Guidance to help new scholars navigate the realm of scholarship.

Email this link:

Author rights

Retain your Copyright

According to the law, copyright is granted to authors upon expressing their ideas in a "tangible form", even if it is an unpublished manuscript; no registration is needed to become the legitimate copyright holder of your own work. As the author, you have the exclusive right to copy, distributed or perform your work, unless you give your permission to others to do so. In fact, in order to publish your article, all the publisher needs is your permission, yet standard publisher agreements transfer all your rights to the publisher. You don't have to accept it, as the owner of your own intellectual property.

Is Open Access compatibile with copyright?  Completely. (EFIL Constorium)

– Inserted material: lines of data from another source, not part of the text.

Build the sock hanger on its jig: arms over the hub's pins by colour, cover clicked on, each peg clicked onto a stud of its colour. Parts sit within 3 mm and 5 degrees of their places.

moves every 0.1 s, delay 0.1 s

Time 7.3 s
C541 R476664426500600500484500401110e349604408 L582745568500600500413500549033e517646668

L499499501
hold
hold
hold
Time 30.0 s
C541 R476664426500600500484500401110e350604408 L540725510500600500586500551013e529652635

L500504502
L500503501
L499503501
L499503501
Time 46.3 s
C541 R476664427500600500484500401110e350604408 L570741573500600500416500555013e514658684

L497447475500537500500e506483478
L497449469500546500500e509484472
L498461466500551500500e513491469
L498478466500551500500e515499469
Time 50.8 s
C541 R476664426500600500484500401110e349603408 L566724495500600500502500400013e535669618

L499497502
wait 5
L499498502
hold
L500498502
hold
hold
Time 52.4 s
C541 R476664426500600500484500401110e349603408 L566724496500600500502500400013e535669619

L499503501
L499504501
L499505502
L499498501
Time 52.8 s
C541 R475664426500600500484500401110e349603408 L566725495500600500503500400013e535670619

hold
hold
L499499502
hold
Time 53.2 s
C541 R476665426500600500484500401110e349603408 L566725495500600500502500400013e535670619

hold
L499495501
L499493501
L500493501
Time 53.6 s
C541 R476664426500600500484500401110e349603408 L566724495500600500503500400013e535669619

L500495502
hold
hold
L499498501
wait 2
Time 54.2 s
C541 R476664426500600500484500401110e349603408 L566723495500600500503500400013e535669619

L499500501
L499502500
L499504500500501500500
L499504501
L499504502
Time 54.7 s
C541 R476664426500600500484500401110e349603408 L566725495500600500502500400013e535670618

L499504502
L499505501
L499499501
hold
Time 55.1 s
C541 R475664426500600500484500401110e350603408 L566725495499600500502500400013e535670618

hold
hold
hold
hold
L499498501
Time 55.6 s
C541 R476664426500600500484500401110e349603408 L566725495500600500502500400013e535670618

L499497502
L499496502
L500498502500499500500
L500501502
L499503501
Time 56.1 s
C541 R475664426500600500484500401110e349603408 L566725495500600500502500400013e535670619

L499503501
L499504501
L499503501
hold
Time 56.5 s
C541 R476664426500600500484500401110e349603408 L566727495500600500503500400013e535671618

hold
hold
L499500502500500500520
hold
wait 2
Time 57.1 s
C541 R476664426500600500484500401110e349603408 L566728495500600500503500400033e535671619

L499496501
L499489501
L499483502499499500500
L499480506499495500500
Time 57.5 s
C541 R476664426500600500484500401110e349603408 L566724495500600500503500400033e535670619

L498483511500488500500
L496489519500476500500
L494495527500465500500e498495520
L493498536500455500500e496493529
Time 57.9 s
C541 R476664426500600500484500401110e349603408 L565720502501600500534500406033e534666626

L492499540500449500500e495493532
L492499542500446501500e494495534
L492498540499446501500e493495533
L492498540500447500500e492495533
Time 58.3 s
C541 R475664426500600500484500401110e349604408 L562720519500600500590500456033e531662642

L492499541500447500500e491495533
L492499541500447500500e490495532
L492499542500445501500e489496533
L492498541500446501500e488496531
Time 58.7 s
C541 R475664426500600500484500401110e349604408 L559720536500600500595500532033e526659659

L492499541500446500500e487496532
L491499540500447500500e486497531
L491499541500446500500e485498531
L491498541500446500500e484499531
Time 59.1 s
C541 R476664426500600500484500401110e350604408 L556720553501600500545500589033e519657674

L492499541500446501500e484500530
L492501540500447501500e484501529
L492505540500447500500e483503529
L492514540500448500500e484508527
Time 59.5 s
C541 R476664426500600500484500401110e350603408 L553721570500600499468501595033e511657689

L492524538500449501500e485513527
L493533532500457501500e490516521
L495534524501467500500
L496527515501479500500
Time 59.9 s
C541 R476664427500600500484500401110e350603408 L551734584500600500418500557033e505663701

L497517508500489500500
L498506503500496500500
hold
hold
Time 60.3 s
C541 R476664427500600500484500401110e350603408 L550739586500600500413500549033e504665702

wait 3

Publish in Open Access Journals

You may also choose to publish your article in an Open Access journal. Many Open Access journals are peer-reviewed and have excellent impact factors. They feature scholarly literature in electronic format, free of charge to the user and free of most copyright and licensing restrictions. That means that users can read, download, copy, distribute, print, search, or link to the full texts of these articles, as long as they "give authors control over the integrity of their work and the right to be properly acknowledged and cited," according to the Budapest Open Access Initiative. Nevertheless, the Open Access movement does not stand for "Napster for Science". Your consent, as the author and copyright holder, is needed to publish your work in the public domain, but you retain the right to block the distribution of mangled or misattributed copies. This is how you can maintain control over your own work.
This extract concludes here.